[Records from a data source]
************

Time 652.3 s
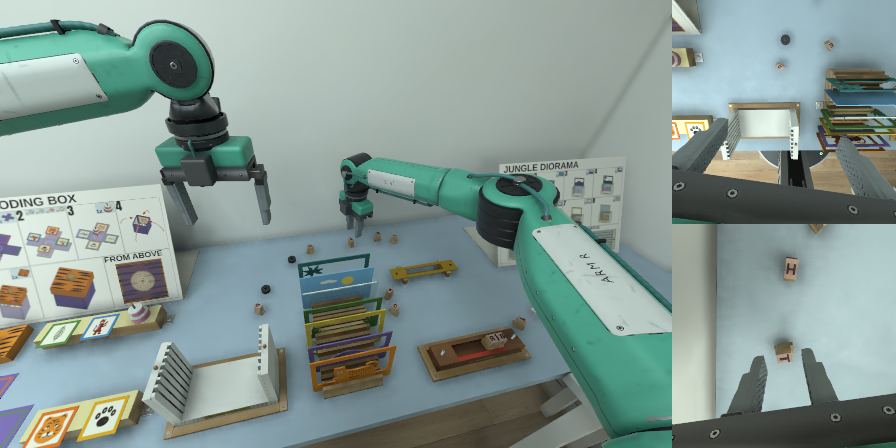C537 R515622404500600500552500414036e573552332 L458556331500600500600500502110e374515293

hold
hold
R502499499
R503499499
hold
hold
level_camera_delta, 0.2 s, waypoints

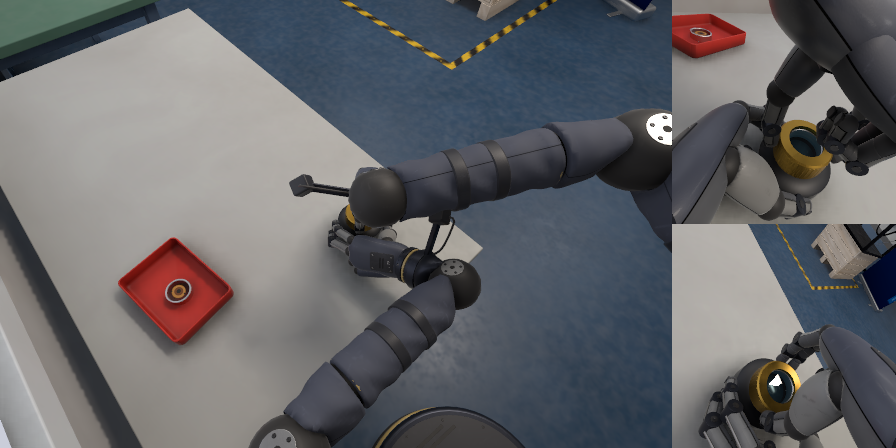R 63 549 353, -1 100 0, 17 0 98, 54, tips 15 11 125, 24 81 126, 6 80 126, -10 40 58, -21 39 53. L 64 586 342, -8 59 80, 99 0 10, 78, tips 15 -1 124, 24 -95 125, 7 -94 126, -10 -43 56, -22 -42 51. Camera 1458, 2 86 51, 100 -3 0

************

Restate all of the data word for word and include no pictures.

Time 652.3 s
C537 R515622404500600500552500414036e573552332 L458556331500600500600500502110e374515293

hold
hold
R502499499
R503499499
hold
hold
level_camera_delta, 0.2 s, waypoints

R 63 549 353, -1 100 0, 17 0 98, 54, tips 15 11 125, 24 81 126, 6 80 126, -10 40 58, -21 39 53. L 64 586 342, -8 59 80, 99 0 10, 78, tips 15 -1 124, 24 -95 125, 7 -94 126, -10 -43 56, -22 -42 51. Camera 1458, 2 86 51, 100 -3 0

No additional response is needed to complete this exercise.